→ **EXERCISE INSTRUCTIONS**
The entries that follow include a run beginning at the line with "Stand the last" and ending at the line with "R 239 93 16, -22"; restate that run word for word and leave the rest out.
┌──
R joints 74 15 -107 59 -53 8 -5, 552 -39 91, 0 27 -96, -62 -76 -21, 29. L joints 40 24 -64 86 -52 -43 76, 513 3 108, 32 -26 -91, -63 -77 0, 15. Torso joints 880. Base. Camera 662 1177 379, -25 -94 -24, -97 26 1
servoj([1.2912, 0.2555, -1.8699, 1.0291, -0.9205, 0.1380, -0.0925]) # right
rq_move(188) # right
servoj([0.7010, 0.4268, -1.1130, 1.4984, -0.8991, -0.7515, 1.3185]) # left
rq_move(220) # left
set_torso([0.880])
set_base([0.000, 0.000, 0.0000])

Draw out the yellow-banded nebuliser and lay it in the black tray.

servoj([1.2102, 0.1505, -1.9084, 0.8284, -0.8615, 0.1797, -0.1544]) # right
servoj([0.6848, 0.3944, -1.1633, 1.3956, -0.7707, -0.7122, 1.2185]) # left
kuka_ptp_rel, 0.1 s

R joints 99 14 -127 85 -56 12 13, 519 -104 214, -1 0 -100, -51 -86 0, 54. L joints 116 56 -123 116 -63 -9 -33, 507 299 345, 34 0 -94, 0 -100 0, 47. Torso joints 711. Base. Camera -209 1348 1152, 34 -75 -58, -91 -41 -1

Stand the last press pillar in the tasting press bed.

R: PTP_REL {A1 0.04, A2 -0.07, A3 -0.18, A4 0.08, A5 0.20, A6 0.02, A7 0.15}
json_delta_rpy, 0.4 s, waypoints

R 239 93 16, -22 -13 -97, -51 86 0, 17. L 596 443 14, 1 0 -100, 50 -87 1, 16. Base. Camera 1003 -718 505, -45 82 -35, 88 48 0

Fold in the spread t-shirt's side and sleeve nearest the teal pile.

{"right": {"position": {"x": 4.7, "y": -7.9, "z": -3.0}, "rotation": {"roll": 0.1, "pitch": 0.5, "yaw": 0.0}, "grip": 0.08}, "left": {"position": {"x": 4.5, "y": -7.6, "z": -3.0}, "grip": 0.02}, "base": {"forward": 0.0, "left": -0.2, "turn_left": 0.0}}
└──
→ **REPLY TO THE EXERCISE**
Stand the last press pillar in the tasting press bed.

R: PTP_REL {A1 0.04, A2 -0.07, A3 -0.18, A4 0.08, A5 0.20, A6 0.02, A7 0.15}
json_delta_rpy, 0.4 s, waypoints

R 239 93 16, -22 -13 -97, -51 86 0, 17. L 596 443 14, 1 0 -100, 50 -87 1, 16. Base. Camera 1003 -718 505, -45 82 -35, 88 48 0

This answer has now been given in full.